When the court broke for lunch the jury was removed and Steve Sadow wanted to know when was his turn? Judge Perry told him that due to the court and D.A. being hoodwinked (my words) by this group from the Bahamas that the normal order was going to be interrupted and he would get his (sadows ) shot later in the week or early next week. I only showed up as I thought I was going to see Sadow make some “jerk chicken.” No Sadow, get my car to the curb, I am leaving. I am still baffled about this translator thing…and the 9 people it took to get them here and the fact that one of them is looking for some “Do Re Mi” for a new place to stay when she gets back to the Bahamas…as my daddy once said, “it don’t hurt to ask.” I left as I was not going to go through anymore “Nannies” and the DAs useless attempts to hang the Stooges, it was not working and the jury also had the same pained look as many of us did…I am not going back till I am sure Sadow will be giving “the look.”

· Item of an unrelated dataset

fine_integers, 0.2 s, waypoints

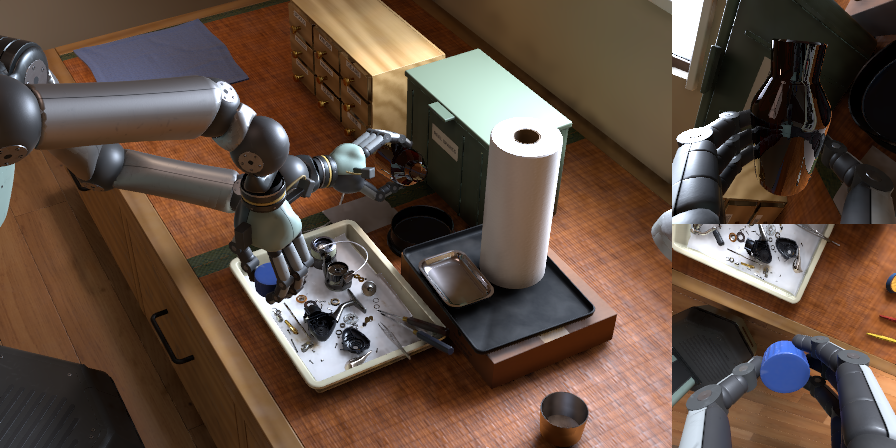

The prosecutor tried to get as much as she could from the “witness” in reference to many subjects, and much was heresay and not allowed. It was dam near all “Her Say” and even some “She Say”…will we ever know. There was much talked about the
“spoon,” and Quethlie went into some detail of finding the “spoon” and the “syringe” with blood in it and little cotton alcohol pads, “Kris asked for a spoon.” Judge Perry tried to have it explained to show how big the spoon was, “tea or soup”…once again, Judge Perry was not going to let this stuff into the world of the jury and again, go figure, what is going on here? Note: I have some very interesting first hand knowledge of this subject (spoons, needles, and dirty syringes) that was going to go into a book, this was all given to me as an example of how fascinating all of this could be! In our tell-all (I still have all my notes! just fascinating)
The “Nanny” Q also went into detail about a meeting with “TV types” right after Daniel died to do a show or video about his “overdose.” As it appeared that a deal had been made and was all ready to go. All to perhaps make a buck! Until Anna caught on and again, it appeared that Anna was not having any part of it. And was very upset and Nanny Q stated, Anna Nicole Smith said, “I trusted you with my child and you killed him” this too was very dramatic and was said while the jury was not present in the courtroom. Oh, Nanny Q was doing a fine job, just lovely, only problem was that much was “Her Say” and most was not in response to the question asked by the prosecutor. Can we get rid of the translator? It is much clearer when Nanny Q speaks English.
Judge Perry was very clear that he was going to give this very qualified group of defense lawyers time to Right the Ship. Madam Prosecutor had to wonder if she had time to build a new ship, as the one she was standing on was on the rocks with two masts snapped at deck level and the sun was setting fast!